At the crossroads of family therapy and suicide prevention

I recently led a discussion about "Evidence-based risk assessment: implications for family therapy education, research, and practice?" at the Family Research Roundtable, which is a collaborative venture chaired by Susan McDaniel and Jane Tuttle, and funded by the University Committee on Interdisciplinary Studies.

My interest in the nexus between suicidology and family therapy is a natural one given the way my work has been evolving over the past year, but the intellectual spark for drawing the connection was a Grand rounds presentation by Paul Duberstein. In a brilliant talk titled, Standing at the crossroads of personology and prevention science: a view from suicide research, he made the following three statements that have stuck with me:

  • "Many people take their own lives because they did not receive adequate mental health treatment. Their traits, motives, and attitudes made it difficult for them to engage effectively with the mental health care delivery system and form a life-saving therapeutic alliance...It is this failure to seek and receive adequate treatment, perhaps more so than a mental or medical disorder, that is fatal."

  • "We need to be creative and target at-risk patients, their family members, healthcare providers, and institutional settings. We need to enhance the ability to detect signs of distress, refer to treatment, and encourage treatment adherence and the development of the therapeutic alliance."

  • "A truly person-centered health care delivery system is responsive to the “inseparable biopsychosocial entity” - and tailored to individual traits, preferences, attitudes, and communication styles."

As a family therapist, my first thought was about the patients and family members we see who might not otherwise have contact with a mental health professional. Dr. Duberstein later made that same observation about family therapy in a subsequent talk I attended: During the presentation of a psychological autopsy he noted two points in the person's life when marital and/or family therapy might have been helpful. These are potential "missed opportunities" we have to reach people who would not probably not otherwise seek treatment (i.e. they might come in because of marital problems or problems with their children, even when they might not seek help for themselves (or even conceptualize their problem as having to do with themselves).

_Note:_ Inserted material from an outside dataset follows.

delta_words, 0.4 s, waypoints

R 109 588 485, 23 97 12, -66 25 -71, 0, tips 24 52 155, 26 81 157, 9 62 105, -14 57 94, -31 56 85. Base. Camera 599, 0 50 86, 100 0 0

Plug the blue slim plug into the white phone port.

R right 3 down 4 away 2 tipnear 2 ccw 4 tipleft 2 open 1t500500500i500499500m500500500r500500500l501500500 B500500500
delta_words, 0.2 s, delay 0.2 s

There is lots of fodder for discussion here, but here are some possibilities occur to me. These are not formed conclusions, just ideas for exploration, comment, and study:

  1. Family therapists need to be strong in suicide assessment, including of family members who are not the identified patients.

  2. We need to figure out how to invite people in for treatment based on how they conceptualize their problems, and not force them to fit their problems into the way we organize our delivery system.

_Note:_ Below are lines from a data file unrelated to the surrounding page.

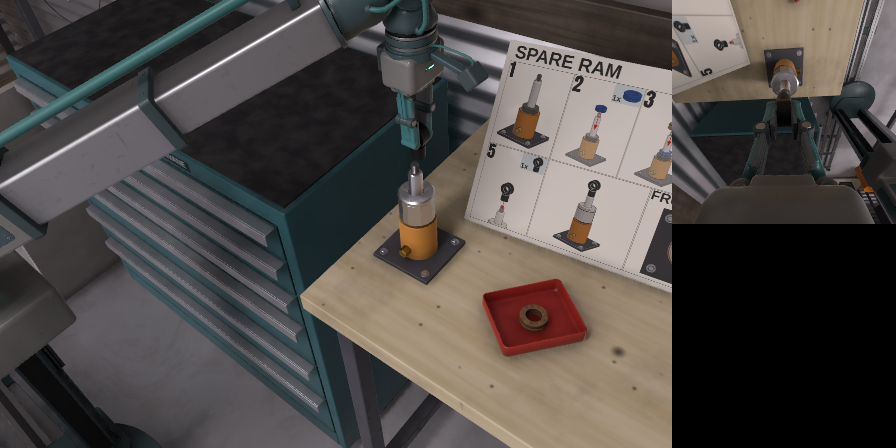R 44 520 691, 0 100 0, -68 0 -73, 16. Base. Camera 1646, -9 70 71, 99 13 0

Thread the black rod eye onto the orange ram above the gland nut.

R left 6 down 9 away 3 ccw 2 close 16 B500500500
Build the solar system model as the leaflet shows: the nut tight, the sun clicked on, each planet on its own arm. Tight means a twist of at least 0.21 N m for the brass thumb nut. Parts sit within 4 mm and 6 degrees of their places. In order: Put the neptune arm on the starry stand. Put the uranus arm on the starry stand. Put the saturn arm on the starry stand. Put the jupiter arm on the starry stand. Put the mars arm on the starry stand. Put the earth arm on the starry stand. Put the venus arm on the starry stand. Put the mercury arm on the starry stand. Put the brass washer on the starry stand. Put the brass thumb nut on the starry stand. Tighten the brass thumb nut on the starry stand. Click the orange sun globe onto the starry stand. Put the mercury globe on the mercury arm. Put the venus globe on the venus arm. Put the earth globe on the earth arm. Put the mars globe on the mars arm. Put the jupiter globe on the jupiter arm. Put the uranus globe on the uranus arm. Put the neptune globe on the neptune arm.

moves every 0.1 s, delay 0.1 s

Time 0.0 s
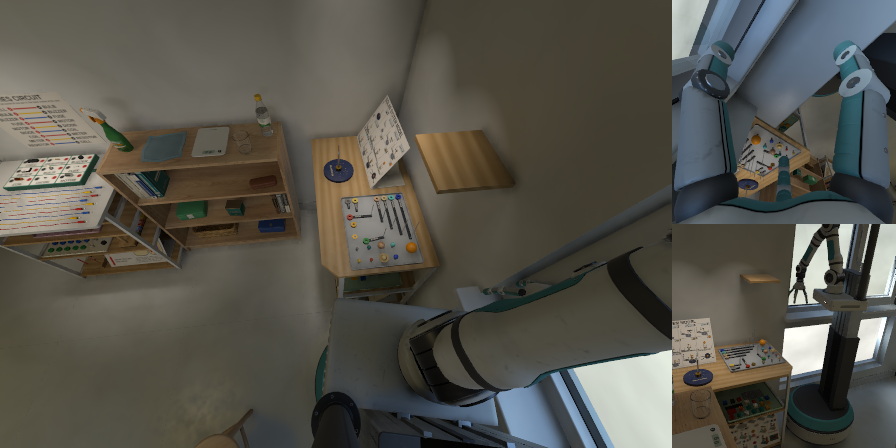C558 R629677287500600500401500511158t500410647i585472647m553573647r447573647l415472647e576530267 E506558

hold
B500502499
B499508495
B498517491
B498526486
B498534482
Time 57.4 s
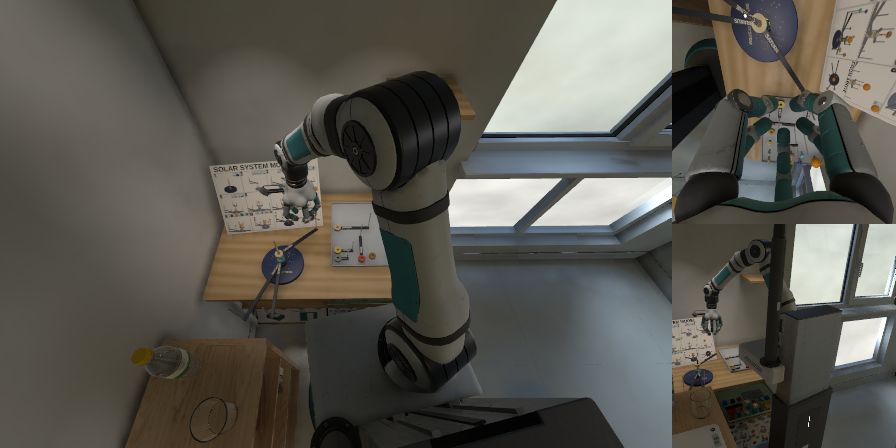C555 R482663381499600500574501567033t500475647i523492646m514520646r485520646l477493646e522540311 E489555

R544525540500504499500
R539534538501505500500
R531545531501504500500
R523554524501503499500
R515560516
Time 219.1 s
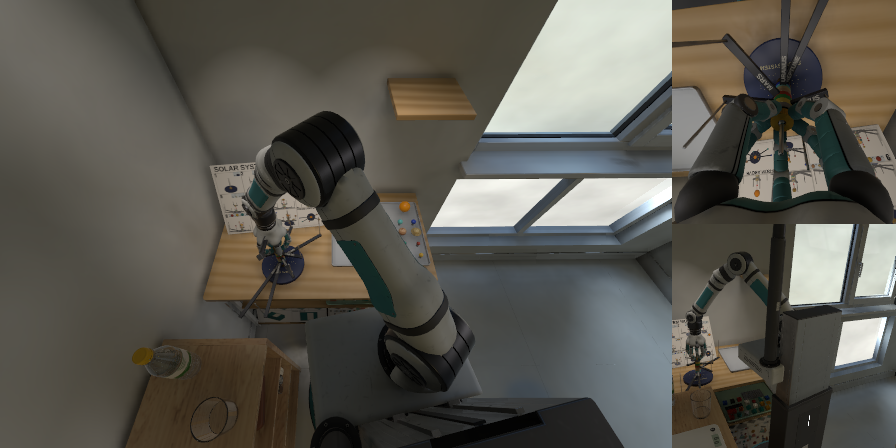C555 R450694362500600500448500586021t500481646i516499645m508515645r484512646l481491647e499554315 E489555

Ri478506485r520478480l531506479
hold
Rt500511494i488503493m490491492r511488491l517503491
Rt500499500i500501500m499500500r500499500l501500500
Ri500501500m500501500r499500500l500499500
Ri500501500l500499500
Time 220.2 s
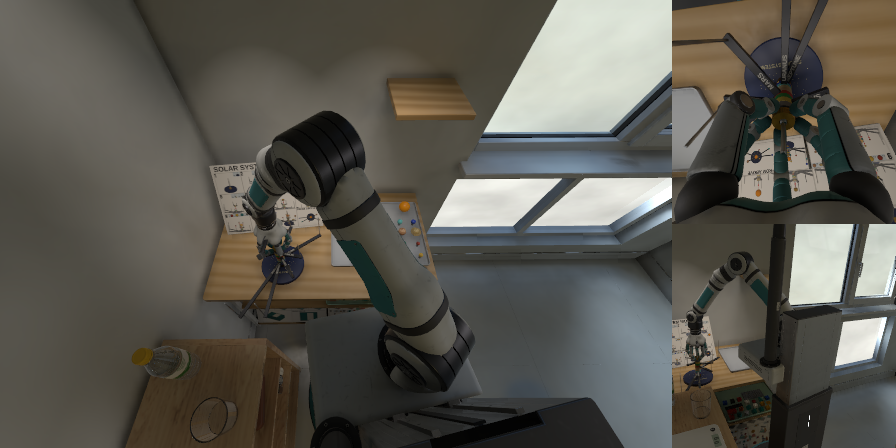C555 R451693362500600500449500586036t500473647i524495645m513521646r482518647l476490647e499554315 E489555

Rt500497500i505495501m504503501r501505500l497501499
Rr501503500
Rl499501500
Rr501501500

  3. (corollary to 2). We need to develop a flexible mental set about what kind of treatment we think is needed for people who contemplate suicide. A common assumption is that every person with significant risk for suicide or suicidal ideation needs to be first and foremost in individual treatment. If we think about suicide as failure in problem solving and an escape from pain, we have to ask...what problem and pain is the person motivated to address? Many people see their relationship difficulties as central and many (especially, perhaps, older men) will feel more comfortable learning problem-solving in the context of their family than in other forms of therapy we might offer.

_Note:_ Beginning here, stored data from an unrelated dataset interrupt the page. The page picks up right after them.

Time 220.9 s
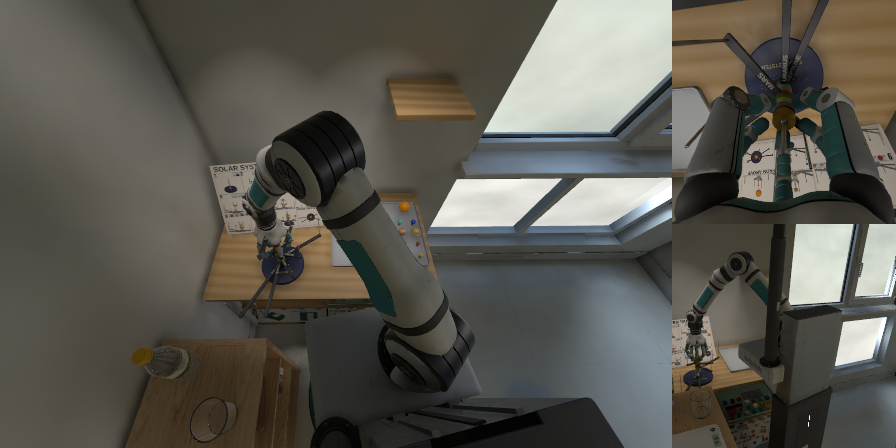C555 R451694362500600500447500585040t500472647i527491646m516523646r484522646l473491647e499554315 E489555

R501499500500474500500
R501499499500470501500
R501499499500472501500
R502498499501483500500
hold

  4. We need models for assessment and engagement with people who are not the identified (index) patient.

  5. No matter what the modality or paradigm, perhaps we need to think about who in a family needs help beyond the person who is the patient.

An additional empirical question that occurs to me is: how many people who died by suicide had a family member who was in treatment? We know that most people how die by suicide are never enrolled treatment, but I wonder how the numbers would look for family members.

Lots of thoughts, lots of questions swirling around as I stand at the crossroads of family therapy and suicide prevention.